O problema é que Doria se empenhou tanto em sua campanha de marketing, com direito a “choro” e tudo mais, que esqueceu-se de que, quando se divulga um produto, deve-se ter condições de entrega-lo. Ainda mais quando se vende a ideia de que tal produto é a única esperança de vida de uma população abandonada por um governo que, segundo declaração do gestor, “gosta de cheiro de morte”.

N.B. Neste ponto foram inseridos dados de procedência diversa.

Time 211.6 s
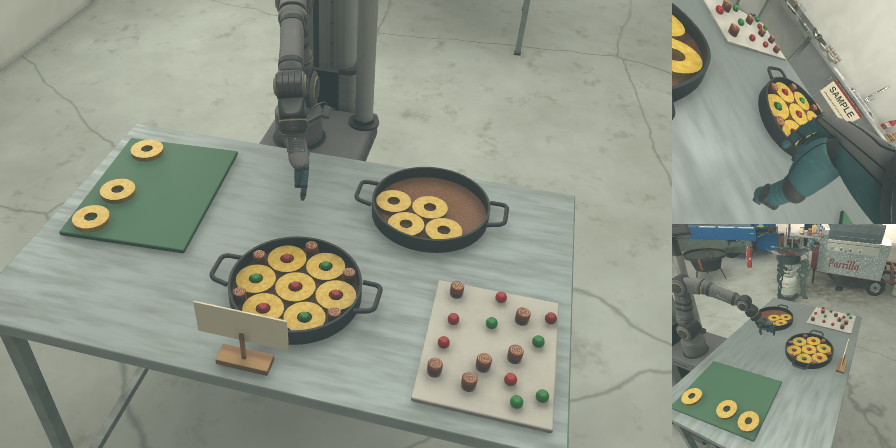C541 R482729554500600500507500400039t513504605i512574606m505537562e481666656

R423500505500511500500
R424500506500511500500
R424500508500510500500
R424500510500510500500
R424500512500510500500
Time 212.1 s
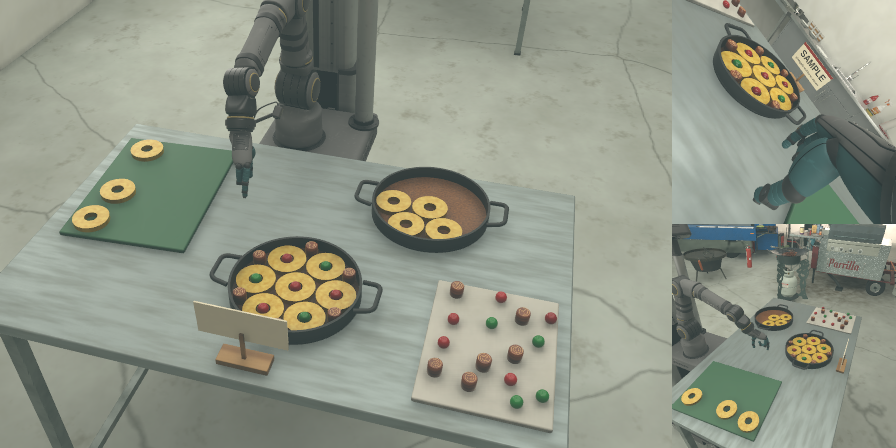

Mas governador-gestor-salvador parece não gostar mesmo é do cheiro de responsabilidade, pois ao menor sinal de problemas, logo joga a batata quente no colo de seus adversários políticos. Ao surgir o primeiro entrave a, até então, “vacina de São Paulo” virou “vacina do Brasil” e, portanto, quem tem de resolver a falta de matéria-prima é o presidente. “Se a vacina agora é do Brasil, o nosso presidente tenha a dignidade de defendê-la”, disse Dimas Covas em um evento que contou com a presença de Doria no dia 19, em Ribeirão Preto, interior do estado.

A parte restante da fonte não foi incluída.